Getting high off reindeer pee seems like a great holiday ritual to revive. Perhaps it would balance out some of the corporate-branded consumerism that has consumed Christmas.

But if Santa is Odin, the tree and all Yule celebrations are Germanic-pagan, the gift giving and feast are Roman, and the date has nothing to do with Jesus, why should Christmas be exclusive to Christians? I want in.

Christmas is the best holiday of the year, and if people want to attach a religious significance to it, great. Personally, I always liked Odin, but I’d thought him dead. It wasn’t until I was an adult that I connected him to Santa. And it wasn’t until I became a father that his transition from fierce warrior to jolly grandpa truly made sense. We all age, even the gods.

Christmas is family. It’s love. It’s memory. It’s ritual that becomes beautiful by virtue of those things, whether the memories are of midnight mass or a potentially blasphemous but deeply nostalgic childhood play-struggle over the positioning of the sheep in the Nativity scene on my mantle. So put away the toga and the dogma, and put on the synthesis and the freedman’s hat. Christmas is for everyone, so Merry Christmas to all!

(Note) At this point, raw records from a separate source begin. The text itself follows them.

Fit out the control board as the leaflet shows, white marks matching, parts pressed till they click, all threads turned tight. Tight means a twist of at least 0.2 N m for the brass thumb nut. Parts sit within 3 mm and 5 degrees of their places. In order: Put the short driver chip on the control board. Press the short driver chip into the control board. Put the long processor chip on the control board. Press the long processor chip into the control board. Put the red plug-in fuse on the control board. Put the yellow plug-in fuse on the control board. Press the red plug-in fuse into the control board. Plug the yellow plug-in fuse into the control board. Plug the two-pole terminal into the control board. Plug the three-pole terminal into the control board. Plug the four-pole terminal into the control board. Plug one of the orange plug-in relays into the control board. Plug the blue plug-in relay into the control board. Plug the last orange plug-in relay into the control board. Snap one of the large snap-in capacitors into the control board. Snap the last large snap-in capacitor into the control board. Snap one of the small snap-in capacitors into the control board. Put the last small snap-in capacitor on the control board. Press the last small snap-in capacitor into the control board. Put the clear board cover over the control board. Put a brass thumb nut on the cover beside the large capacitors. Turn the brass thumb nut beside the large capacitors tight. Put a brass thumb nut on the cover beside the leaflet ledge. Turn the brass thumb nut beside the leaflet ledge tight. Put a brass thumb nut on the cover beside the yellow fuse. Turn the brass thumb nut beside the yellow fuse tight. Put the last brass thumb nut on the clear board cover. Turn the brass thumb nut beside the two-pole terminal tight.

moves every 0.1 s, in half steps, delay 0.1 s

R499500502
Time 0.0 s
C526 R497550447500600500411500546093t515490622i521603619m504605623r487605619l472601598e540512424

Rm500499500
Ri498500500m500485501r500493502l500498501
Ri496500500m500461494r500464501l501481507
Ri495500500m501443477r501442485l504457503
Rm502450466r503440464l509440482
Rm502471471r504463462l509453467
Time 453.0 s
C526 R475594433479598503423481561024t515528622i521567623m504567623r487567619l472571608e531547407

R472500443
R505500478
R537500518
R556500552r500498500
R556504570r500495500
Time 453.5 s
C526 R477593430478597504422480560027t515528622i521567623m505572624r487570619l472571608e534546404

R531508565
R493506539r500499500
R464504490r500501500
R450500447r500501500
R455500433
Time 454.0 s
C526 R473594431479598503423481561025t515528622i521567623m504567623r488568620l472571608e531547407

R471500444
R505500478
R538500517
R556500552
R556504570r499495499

4 comments to Santa, Odin and the Castrated Chicken

  • The Nightwatchman

    Have you read either The White Goddess or King Jesus by Robert Graves? The WG is a hard start, but King Jesus is a better intro to the ideas. Incidentally, in Philip Jose Farmer’s Two Hawks from Earth. He had the dominant religion as a diety ‘hung’ with nine knots. Strangely, our local church here in Surrey is named after St Nicolas, but not sure why. Great post.

  • Thanks! Haven’t read either WG or KJ, but did read a bunch of Farmer when I was younger. (Not Two Hawks, though.) He had lots of interesting ideas re deities.

    I read Gaiman’s American Gods recently — great book, all about Odin, but he never connected him to Santa. I guess because it would have wrecked the premise of the forgotten god.